Мы долго говорили. Желая поддержать столь нужное самообладание графини, я старался разубедить ее, хотя сам тогда мало верил тому, что говорил, находясь под сильным впечатлением всего пережитого и обладая значительно большим числом тех объективных данных, доказательность которых тщательно оспаривал, главным образом, чтобы замаскировать необъяснимое чувство стыда, мной овладевшее.
В течение двух последующих дней, ввиду сердечной слабости у графа, я приписал ему полную неподвижность, которой он безропотно подчинился, находясь в состоянии полнейшей апатии и мрачного безразличия.
Я очень много передумал за эти дни, мысленно переживая не только все происшедшее в усадьбе, но и каждую страницу дневника Мары. Теперь у меня не было сомнений в том, что граф и Эрик одно лицо, и лишним доказательством их тождественности было одно маленькое обстоятельство, о котором я забыл упомянуть. Во время последнего припадка графа молодая графиня прибежала в капоте с небольшим вырезом, и тут я совершенно бессознательно заметил и вспомнил лишь позже, что у нее была «большая родинка как раз в той ямочке на груди, где горло кончается».
Меня волновали, однако, гораздо более глубокие коренные вопросы человеческого миропонимания, и то, что немцы называют Kardinalfrage der Menschheit [6], во весь свой гигантский рост стояло предо мной.
На третий день я должен был побывать в больнице. После работы Каганский всегда любил поболтать за стаканом чая и рюмкой вина. Сознание своей пригодности на склоне лет все еще стоять во главе больничного дела, видимо, очень льстило старику, ставшему разговорчивым и общительным. В этот день, хоть я и спешил возвратиться в «Мраморное», но отказать ему в обычной беседе не решился, и тут-то Каганский, старожил этих мест, рассказал мне, что знал из истории «Мраморного поместья».
Никогда ни до, ни после ни один рассказ не произвел на меня такого впечатления, как этот. Причины слишком ясны, чтобы стоило о них распространяться. Вот что я узнал.
В начале 19-го столетия Мраморное поместье входило в состав необъятных владений одного молодого русского князя. Мраморным оно стало называться со времени его женитьбы, когда от берегов Сицилии с невероятными трудностями были доставлены огромные мраморные глыбы. Там же князь нашел и жену. У будущей княгини оказалось прошлое, в котором она чистосердечно покаялась своему жениху. На князя это произвело тяжелое впечатление, однако, он решился все забыть и простить с тем, чтобы княгиня навсегда рассталась с родиной.
Князь рыцарски сдержал слово. Все возможное, дабы облегчить жене разлуку с родиной, было сделано.
Кроме фонтанов, оранжерей с тропическими растениями и Мраморной комнаты, князь собирался выстроить целый дворец из сицилийского мрамора, однако не успел этого сделать.
Княгиня вскоре заболела тоской по родине и тут между молодыми людьми началась взаимная пытка. Сперва это было тяжелое молчание. Князь, видя молчаливую грусть жены, таил муки ревности к ее прошлому, княгиня ни слова не говорила о родине.
Затем начались разговоры, подслушанные слугой-итальянцем, а впоследствии им рассказанные. Горькие слова срывались с обеих сторон, кончались долгими рыданиями княгини при тяжелом молчании князя.
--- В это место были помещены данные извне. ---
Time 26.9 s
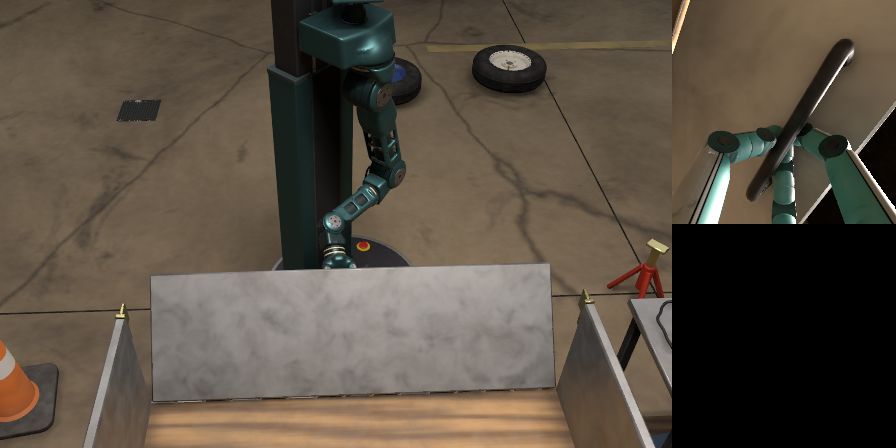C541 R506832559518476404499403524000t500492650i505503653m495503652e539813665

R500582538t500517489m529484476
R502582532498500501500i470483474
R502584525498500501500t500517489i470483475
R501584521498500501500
Потом было примирение и раскаяние с обеих сторон, но ненадолго.
Эта тяжелая жизнь стала гибельно отражаться на здоровье молодой женщины, а суровый непривычный климат довершил дело, и когда, наконец, князь решился везти жену на родину, она была уже в таком состоянии, что в условиях того времени это оказалось невозможным.
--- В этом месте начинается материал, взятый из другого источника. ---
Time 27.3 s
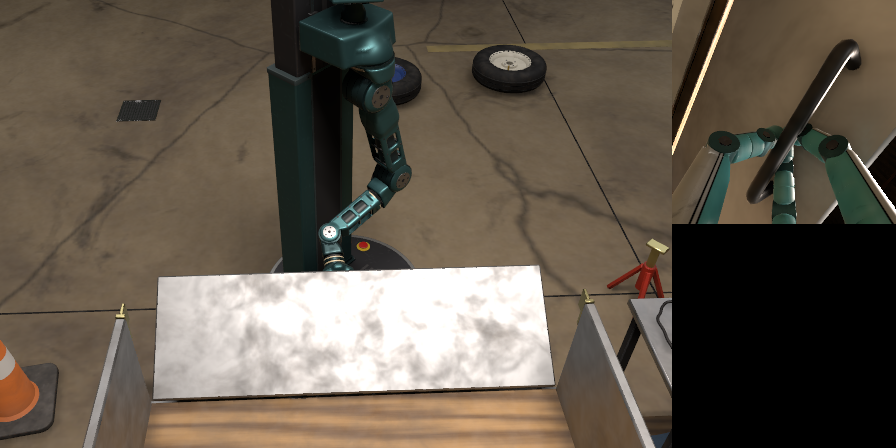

Вскоре княгиня умерла, а несчастный князь еще некоторое время терзался укорами совести, и, наконец, покончил с собой в припадке умоисступления, как тогда говорили.
Старый итальянец-слуга уверял, что сам видел через окно Мраморной комнаты, где в это время находился князь, призрак княгини, написавшей стихотворение на одной из стенных плит.